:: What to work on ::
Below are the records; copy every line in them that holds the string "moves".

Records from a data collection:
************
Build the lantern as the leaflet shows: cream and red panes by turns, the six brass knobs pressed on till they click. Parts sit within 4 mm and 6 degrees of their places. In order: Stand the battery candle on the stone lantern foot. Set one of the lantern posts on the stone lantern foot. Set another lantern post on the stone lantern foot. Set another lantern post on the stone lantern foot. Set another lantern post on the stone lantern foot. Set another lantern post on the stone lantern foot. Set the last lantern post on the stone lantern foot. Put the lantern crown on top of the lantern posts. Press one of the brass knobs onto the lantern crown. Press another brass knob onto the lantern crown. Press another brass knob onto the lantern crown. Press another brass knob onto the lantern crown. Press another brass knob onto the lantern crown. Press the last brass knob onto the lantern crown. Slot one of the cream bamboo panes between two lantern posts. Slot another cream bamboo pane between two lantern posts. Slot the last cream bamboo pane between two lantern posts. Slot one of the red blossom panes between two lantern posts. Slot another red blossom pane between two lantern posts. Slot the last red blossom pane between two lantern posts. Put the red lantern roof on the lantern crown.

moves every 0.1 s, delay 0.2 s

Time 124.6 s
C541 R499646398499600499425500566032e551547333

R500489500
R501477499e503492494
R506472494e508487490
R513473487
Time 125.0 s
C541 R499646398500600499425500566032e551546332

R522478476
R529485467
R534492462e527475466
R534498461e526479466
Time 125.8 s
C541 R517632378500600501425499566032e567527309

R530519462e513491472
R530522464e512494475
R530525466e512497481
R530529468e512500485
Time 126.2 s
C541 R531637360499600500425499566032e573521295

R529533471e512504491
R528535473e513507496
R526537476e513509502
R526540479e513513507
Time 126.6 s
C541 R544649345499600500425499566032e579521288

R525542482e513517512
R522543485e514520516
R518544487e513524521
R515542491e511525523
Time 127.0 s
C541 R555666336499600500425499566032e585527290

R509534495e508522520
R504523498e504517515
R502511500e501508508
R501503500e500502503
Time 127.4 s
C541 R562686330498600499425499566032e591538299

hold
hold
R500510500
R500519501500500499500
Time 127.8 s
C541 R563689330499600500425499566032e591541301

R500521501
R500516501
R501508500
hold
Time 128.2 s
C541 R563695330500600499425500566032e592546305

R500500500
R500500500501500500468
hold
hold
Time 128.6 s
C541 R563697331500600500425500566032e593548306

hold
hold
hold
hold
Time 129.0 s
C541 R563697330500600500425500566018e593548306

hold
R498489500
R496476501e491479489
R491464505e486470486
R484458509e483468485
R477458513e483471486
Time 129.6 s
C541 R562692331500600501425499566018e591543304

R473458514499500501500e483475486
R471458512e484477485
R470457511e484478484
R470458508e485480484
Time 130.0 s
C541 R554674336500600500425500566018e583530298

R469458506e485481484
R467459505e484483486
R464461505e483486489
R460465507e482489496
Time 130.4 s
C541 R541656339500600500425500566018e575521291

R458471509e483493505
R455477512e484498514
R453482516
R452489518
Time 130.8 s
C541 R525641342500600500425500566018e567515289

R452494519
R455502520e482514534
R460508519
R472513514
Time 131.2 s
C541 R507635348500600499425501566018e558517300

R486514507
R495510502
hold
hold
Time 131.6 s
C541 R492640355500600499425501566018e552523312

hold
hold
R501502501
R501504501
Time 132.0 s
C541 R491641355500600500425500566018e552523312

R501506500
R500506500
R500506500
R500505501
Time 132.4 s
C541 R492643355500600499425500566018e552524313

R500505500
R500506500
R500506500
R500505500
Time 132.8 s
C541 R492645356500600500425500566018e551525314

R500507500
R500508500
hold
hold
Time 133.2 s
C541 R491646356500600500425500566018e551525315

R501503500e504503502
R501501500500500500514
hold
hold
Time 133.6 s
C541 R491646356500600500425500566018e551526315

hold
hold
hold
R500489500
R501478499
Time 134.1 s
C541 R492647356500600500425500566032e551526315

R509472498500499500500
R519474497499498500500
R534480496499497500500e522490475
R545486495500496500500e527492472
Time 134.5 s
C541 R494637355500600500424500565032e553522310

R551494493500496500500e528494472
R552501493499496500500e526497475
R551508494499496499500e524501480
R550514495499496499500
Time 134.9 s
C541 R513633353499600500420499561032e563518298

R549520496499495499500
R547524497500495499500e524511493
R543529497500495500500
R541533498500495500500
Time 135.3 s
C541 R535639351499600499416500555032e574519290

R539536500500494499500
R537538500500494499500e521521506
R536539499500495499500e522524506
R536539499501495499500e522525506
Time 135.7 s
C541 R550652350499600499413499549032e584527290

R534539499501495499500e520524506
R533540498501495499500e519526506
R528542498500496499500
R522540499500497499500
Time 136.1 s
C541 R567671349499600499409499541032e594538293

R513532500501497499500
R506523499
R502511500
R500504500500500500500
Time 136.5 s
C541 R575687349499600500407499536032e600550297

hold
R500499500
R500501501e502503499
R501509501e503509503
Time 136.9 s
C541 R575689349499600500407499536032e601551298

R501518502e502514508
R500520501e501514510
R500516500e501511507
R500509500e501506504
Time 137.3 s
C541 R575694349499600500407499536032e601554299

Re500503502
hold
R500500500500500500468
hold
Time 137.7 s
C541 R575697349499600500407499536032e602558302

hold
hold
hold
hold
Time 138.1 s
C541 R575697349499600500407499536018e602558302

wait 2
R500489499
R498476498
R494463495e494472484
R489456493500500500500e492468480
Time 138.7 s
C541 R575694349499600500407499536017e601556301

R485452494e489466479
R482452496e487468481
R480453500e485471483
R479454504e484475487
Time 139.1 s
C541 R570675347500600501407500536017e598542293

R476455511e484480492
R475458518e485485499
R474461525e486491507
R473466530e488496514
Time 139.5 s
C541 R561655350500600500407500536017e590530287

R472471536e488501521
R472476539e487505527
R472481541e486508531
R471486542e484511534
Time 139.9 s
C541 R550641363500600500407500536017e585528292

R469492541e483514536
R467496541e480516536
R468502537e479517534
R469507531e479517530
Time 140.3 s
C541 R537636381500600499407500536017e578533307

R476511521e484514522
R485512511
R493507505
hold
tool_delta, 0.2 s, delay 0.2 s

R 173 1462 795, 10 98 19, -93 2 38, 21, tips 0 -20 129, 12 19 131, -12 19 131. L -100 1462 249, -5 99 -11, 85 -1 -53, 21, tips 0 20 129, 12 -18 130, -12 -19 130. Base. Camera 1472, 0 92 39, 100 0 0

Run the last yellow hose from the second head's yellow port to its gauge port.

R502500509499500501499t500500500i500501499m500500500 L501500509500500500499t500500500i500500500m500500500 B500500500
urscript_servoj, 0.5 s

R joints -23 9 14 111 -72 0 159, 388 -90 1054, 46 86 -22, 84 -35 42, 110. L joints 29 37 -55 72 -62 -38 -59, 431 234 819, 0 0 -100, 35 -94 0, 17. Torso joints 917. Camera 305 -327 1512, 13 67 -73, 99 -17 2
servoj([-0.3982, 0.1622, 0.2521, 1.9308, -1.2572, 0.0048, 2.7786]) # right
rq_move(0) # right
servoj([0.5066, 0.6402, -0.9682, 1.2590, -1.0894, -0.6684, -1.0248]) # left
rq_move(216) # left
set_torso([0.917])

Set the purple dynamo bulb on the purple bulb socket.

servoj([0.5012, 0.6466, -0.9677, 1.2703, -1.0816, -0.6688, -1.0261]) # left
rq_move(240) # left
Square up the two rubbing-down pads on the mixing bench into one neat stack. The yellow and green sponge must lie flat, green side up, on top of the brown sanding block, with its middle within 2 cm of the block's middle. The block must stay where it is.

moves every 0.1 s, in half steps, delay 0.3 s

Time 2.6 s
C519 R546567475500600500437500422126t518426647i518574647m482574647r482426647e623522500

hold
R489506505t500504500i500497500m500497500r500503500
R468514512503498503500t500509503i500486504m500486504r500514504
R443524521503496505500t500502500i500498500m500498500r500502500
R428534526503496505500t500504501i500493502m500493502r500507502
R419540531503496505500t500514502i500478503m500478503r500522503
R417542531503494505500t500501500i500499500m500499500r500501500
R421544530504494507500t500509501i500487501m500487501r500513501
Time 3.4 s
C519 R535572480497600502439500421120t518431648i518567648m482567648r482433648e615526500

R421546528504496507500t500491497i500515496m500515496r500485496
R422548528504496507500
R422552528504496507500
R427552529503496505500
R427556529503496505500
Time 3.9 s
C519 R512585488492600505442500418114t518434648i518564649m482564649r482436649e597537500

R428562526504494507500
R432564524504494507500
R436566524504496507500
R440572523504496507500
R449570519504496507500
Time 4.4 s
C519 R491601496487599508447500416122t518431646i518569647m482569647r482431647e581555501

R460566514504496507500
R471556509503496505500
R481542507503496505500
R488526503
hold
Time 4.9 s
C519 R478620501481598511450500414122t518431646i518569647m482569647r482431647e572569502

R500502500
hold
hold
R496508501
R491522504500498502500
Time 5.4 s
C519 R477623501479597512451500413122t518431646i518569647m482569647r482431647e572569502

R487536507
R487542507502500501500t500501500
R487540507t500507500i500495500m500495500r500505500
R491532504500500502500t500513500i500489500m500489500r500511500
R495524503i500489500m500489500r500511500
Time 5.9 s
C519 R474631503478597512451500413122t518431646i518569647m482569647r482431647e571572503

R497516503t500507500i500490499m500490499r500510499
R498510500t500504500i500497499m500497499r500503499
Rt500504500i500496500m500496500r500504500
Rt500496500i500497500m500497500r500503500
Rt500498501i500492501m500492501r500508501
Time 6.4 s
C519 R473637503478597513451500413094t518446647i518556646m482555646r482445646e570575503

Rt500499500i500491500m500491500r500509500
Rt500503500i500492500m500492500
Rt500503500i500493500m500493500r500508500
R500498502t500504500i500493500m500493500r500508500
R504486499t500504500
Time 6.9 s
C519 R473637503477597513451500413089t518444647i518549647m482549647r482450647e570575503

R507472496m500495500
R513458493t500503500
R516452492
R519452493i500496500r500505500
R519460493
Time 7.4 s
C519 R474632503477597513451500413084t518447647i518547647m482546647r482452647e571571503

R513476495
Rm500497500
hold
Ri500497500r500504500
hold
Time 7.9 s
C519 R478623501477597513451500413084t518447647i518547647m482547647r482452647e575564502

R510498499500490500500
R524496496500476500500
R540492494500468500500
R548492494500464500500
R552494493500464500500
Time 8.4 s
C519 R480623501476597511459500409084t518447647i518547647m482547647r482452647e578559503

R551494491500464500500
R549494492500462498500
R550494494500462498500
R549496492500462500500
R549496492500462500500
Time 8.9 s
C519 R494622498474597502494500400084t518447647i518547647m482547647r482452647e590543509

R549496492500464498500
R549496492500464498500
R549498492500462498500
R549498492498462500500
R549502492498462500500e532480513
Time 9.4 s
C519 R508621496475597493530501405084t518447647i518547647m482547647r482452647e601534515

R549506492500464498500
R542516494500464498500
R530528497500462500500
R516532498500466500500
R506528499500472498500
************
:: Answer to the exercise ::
moves every 0.1 s, delay 0.2 s
moves every 0.1 s, in half steps, delay 0.3 s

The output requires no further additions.